When he was young, he drove fast everywhere he went, as if he was always in a hurry. It didn’t matter if the roads were narrow. But at some point, he drove much slower. He’d grip a little tighter with both hands on the wheel, the way drivers got taught back in the day. He had a hard time remembering when it all changed, when taking things slow seemed like the right thing to do.
He tried to tell himself to loosen up, and that it made sense to take more risks in old age than in youth. A kid has all those years ahead, so why put such a long life in jeopardy with so much to look forward to? At seventy-two, Leonard believed he had little time left. Why not push himself? What was there to lose? But that wasn’t how the brain worked.
He’d actually had the same conversation with the handful of friends he still had—the ones he met for coffee once or twice a month. Nobody seemed to agree. “We’re wiser now,” one of them said. In the last conversation, Leonard decided he didn’t want to talk about age or ailments anymore.

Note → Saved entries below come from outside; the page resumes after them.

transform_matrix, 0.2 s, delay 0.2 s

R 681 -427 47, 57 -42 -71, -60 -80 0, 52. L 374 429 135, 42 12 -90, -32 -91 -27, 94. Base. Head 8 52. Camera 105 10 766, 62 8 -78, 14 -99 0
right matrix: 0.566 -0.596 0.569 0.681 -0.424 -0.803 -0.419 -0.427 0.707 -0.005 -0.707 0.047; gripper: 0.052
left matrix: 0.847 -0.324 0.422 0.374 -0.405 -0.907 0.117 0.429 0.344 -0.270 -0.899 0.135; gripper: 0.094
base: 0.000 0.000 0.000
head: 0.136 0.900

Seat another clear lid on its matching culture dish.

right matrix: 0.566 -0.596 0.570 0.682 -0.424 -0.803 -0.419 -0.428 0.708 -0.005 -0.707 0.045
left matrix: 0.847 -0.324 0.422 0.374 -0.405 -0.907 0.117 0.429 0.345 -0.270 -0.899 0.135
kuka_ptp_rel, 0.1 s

It seemed that’s all they did.
He’d shift the conversation to something neutral, like one about the Red Sox or Celtics, Patriots or Bruins—depending on the season—but somehow it would always shift back to a topic reminding them all they were old.

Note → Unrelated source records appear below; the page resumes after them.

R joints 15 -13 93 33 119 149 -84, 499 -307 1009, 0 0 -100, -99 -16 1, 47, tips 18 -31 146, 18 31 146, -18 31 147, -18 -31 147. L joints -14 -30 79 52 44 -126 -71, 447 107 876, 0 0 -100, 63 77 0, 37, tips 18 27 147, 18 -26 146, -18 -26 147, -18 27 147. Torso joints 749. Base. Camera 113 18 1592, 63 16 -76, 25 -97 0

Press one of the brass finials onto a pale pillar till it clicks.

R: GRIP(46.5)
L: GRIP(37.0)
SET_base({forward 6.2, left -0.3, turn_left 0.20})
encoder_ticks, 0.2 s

He wondered how some people seemed to be happy in old age. How was that possible? Maybe it was the ones who had money, could afford to take trips to tropical islands. He wouldn’t know.
Leonard eased off the gas and drove slowly toward the toll, dropping the quarter in the basket.
Claire pointed to the sign for the next exit. “Aren’t we close enough now? Let’s eat. I’m hungry.”
“Didn’t you eat breakfast?”
Claire shook her head.
“It’s only another twenty minutes to the diner,” Leonard said.
Claire sighed. “What if there’s a line?”
Leonard said, “There won’t be a line. All the tourists are gone.”
A drop of rain hit the windshield. And then another. And another. Leonard turned on the wipers.
Claire let out a sigh, opened her book and removed the photo of their grandkids from between the pages, then reached forward and turned the heat on.
The rain was coming down now. But Leonard didn’t mind it. In fact, he thought about how it would be perfectly fine if it rained all weekend and they never left the house.